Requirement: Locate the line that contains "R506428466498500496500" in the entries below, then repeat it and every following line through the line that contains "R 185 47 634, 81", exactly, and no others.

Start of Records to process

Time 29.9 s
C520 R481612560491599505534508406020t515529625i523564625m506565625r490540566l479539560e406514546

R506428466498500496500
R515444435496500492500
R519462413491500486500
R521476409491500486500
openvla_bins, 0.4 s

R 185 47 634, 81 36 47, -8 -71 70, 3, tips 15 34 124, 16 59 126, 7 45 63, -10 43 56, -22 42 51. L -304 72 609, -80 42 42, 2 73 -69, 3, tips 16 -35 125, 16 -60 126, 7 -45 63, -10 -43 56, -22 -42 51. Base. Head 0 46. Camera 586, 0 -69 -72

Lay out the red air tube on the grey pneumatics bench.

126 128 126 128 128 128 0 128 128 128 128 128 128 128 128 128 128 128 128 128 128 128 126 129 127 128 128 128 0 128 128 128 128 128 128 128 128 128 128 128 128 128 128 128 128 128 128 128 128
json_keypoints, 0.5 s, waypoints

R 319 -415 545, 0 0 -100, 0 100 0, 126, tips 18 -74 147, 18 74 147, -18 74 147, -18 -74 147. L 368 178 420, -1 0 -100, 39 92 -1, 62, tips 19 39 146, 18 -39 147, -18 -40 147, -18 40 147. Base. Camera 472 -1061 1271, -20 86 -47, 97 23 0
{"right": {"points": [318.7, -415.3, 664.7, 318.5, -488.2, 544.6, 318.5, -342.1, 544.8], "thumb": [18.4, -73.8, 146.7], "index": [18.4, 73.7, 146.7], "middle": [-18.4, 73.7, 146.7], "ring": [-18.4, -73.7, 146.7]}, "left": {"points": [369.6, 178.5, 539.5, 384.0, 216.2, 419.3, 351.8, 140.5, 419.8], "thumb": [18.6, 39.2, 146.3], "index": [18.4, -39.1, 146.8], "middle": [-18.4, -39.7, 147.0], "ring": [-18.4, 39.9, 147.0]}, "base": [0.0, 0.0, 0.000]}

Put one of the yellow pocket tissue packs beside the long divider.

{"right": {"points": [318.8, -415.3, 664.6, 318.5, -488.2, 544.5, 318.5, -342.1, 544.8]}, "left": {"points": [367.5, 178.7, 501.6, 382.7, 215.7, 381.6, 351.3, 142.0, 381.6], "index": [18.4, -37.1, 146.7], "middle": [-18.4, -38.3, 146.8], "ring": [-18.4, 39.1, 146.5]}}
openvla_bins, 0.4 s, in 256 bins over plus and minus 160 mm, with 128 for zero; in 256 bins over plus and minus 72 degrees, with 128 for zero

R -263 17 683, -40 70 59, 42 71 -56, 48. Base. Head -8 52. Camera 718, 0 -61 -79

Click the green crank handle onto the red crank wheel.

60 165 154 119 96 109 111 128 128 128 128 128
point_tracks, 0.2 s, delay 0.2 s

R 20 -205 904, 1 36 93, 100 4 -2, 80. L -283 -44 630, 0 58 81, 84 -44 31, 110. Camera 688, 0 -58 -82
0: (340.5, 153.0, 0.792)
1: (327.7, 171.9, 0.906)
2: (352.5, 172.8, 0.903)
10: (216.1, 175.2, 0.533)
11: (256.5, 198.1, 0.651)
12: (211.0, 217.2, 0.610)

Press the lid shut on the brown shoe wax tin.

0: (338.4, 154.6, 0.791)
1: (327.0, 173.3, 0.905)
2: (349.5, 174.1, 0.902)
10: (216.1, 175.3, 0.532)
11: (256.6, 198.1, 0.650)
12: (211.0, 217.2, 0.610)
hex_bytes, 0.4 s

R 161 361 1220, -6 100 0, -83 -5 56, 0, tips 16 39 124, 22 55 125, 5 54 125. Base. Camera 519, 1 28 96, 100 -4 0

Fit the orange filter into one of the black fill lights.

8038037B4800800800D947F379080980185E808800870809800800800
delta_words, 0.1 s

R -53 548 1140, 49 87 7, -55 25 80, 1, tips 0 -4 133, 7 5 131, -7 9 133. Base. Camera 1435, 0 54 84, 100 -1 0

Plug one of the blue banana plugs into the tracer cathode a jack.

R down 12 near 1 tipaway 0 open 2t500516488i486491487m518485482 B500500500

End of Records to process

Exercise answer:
R506428466498500496500
R515444435496500492500
R519462413491500486500
R521476409491500486500
openvla_bins, 0.4 s

R 185 47 634, 81 36 47, -8 -71 70, 3, tips 15 34 124, 16 59 126, 7 45 63, -10 43 56, -22 42 51. L -304 72 609, -80 42 42, 2 73 -69, 3, tips 16 -35 125, 16 -60 126, 7 -45 63, -10 -43 56, -22 -42 51. Base. Head 0 46. Camera 586, 0 -69 -72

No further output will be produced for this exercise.